К сожалению, я не сохранил записную книжку тех лет. Возможно, там были пометки об отце и сыне Кутяевых. Лица Ивана Моисеевича я не помнил. Но ведь важно то, что помнил сам Кутяев-старший. Он вдруг оживился, повеселел, глядя на фотографии, видно, мысленный его взор, подогретый жаром воспоминаний, обратился не только к МГУ, но и к более далеким временам, когда сам Иван Моисеевич был молод и только начинал жизнь.
«Дед» в девятом году начал на Урале, на Усть-Катавском заводе около Златоуста. Плотничал.
— Тогда монтажники по дереву были главным образом, — сказал мне Евгений Иванович не без гордости за отца, и сам Иван Моисеевич кивнул, подтверждая, что было это очень давно.
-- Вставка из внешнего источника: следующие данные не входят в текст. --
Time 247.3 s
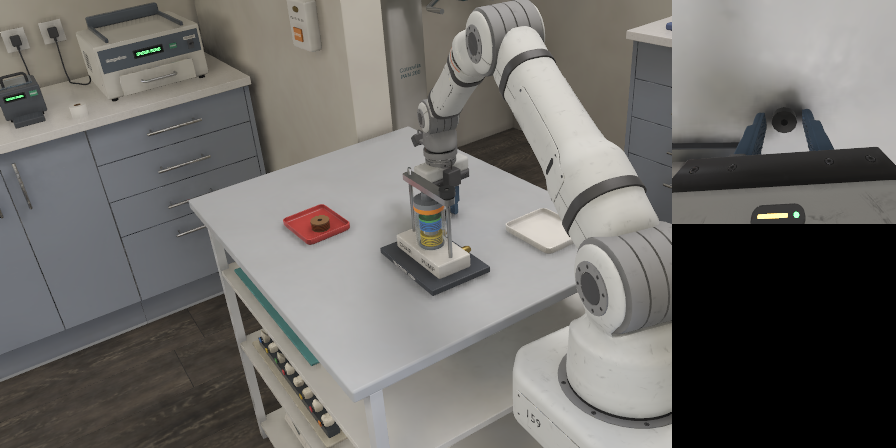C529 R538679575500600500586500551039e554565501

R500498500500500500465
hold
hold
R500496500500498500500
Начало! Плотничая, он строит мосты, и первый через Волгу. В те годы, вспомните, строил свой Сибирский мост Петр Алексеевич Мамонтов.
1909—1958 годы. Тире, соединяющее эти сроки трудовой жизни, обнимает две мировые войны. И великую революцию. И революцию техническую. Да, Иван Моисеевич успел узнать эпоху топора, лопаты, тачки и десятичасового рабочего дня, время деревянных подъемных кранов, примитивных лебедок, которые приходилось крутить вручную. Иван Моисеевич возводил затем плотины, шлюзы, заводы ЗИЛ, Малолитражный в Москве, станцию метро «Маяковская», Крымский мост, после которого и попал на МГУ, а затем на строительство стадиона в Лужниках.
— И плотничать, и клепать пришлось, и сверлить, и варить металл — все уметь! На моем веку металла переворочено — миллион тонн! — сказал мне Иван Моисеевич и взглянул при этом на свои руки, лежащие на скатерти стола, — словно бы слегка расплюснутые кисти с крупно вздувшимися венами на тыльной их стороне, с той стариковской желтизной и пигментацией кожи, которая, может быть, более всего говорила о возрасте. Он посмотрел на свои руки как будто бы с удивлением, что они, столько сделавшие за полвека труда, еще крепки мускульной силой и гибкостью.